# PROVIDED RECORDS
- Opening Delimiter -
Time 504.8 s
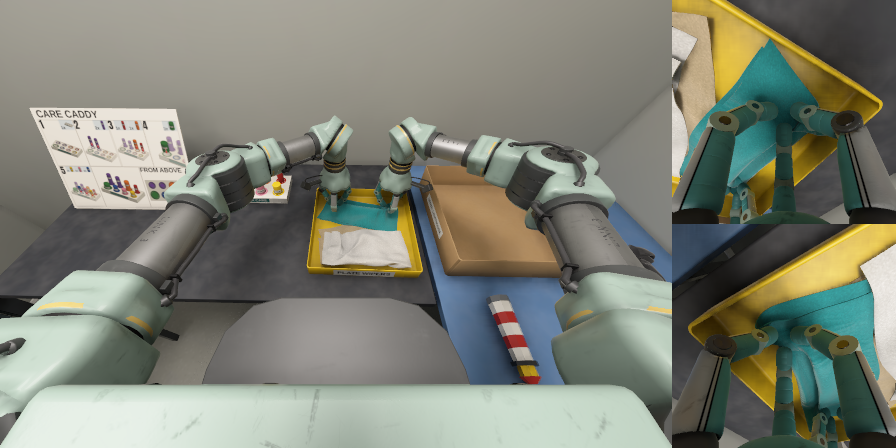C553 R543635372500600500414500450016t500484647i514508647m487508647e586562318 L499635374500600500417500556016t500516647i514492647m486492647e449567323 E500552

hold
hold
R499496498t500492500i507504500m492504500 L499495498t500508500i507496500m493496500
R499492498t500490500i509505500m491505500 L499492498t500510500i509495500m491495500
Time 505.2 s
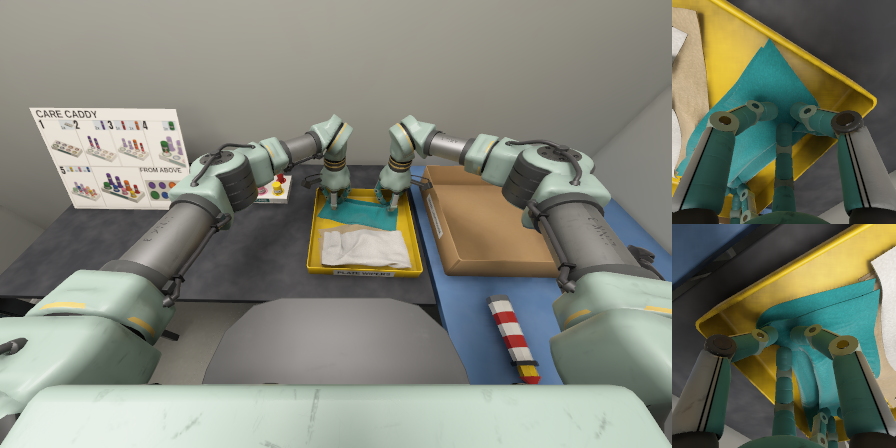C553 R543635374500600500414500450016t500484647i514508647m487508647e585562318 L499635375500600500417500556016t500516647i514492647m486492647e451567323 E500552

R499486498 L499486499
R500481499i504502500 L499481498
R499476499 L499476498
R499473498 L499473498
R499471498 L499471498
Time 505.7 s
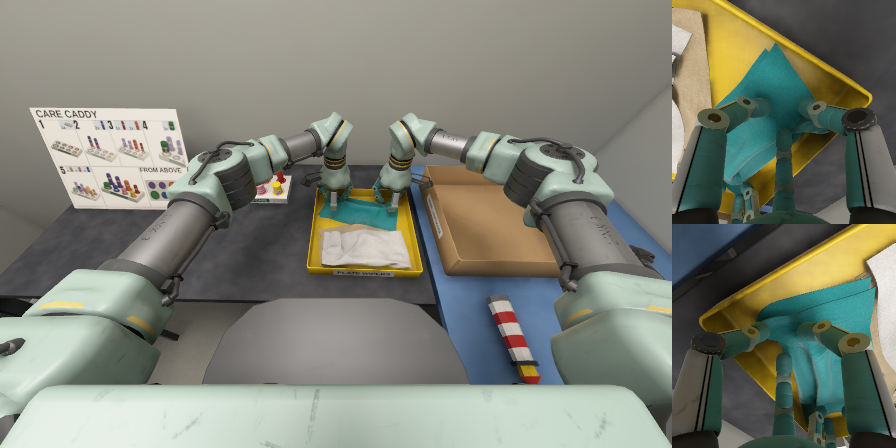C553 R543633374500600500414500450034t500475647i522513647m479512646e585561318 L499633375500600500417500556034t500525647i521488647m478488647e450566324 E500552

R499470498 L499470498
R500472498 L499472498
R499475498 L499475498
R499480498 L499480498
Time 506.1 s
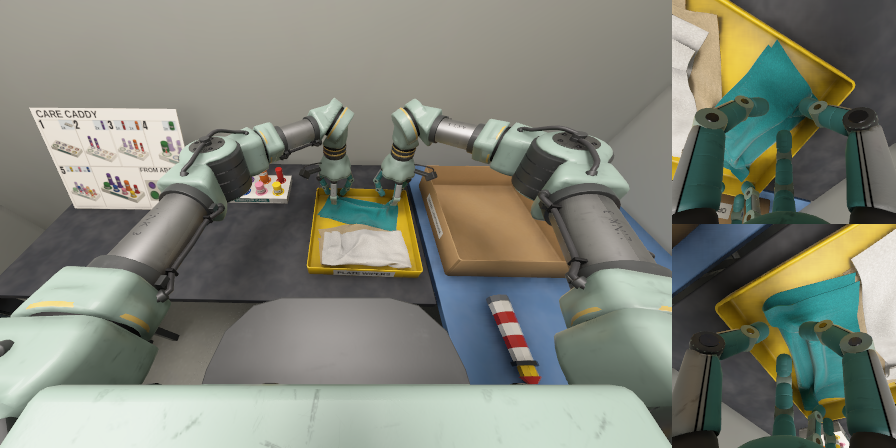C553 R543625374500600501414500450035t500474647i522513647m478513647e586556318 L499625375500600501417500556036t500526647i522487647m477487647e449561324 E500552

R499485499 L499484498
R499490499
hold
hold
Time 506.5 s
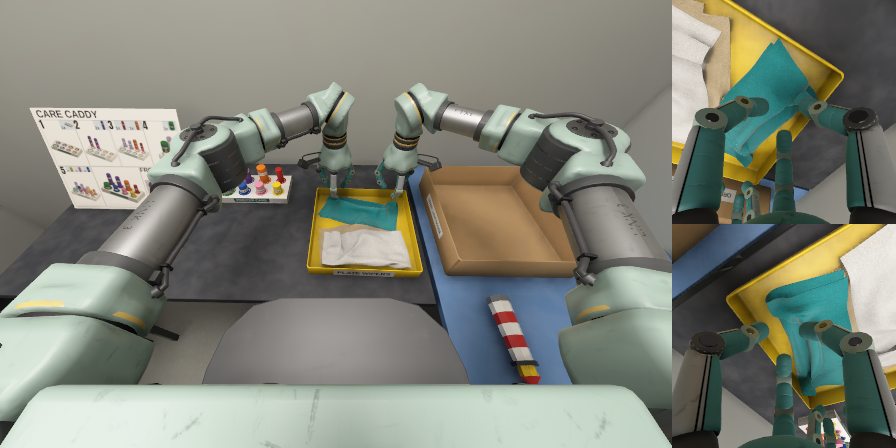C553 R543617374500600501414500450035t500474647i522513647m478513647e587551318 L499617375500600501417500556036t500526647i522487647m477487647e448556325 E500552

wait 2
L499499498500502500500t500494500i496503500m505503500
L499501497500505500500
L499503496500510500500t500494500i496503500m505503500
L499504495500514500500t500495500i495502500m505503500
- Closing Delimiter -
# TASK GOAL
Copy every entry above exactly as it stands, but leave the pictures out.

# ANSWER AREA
Time 504.8 s
C553 R543635372500600500414500450016t500484647i514508647m487508647e586562318 L499635374500600500417500556016t500516647i514492647m486492647e449567323 E500552

hold
hold
R499496498t500492500i507504500m492504500 L499495498t500508500i507496500m493496500
R499492498t500490500i509505500m491505500 L499492498t500510500i509495500m491495500
Time 505.2 s
C553 R543635374500600500414500450016t500484647i514508647m487508647e585562318 L499635375500600500417500556016t500516647i514492647m486492647e451567323 E500552

R499486498 L499486499
R500481499i504502500 L499481498
R499476499 L499476498
R499473498 L499473498
R499471498 L499471498
Time 505.7 s
C553 R543633374500600500414500450034t500475647i522513647m479512646e585561318 L499633375500600500417500556034t500525647i521488647m478488647e450566324 E500552

R499470498 L499470498
R500472498 L499472498
R499475498 L499475498
R499480498 L499480498
Time 506.1 s
C553 R543625374500600501414500450035t500474647i522513647m478513647e586556318 L499625375500600501417500556036t500526647i522487647m477487647e449561324 E500552

R499485499 L499484498
R499490499
hold
hold
Time 506.5 s
C553 R543617374500600501414500450035t500474647i522513647m478513647e587551318 L499617375500600501417500556036t500526647i522487647m477487647e448556325 E500552

wait 2
L499499498500502500500t500494500i496503500m505503500
L499501497500505500500
L499503496500510500500t500494500i496503500m505503500
L499504495500514500500t500495500i495502500m505503500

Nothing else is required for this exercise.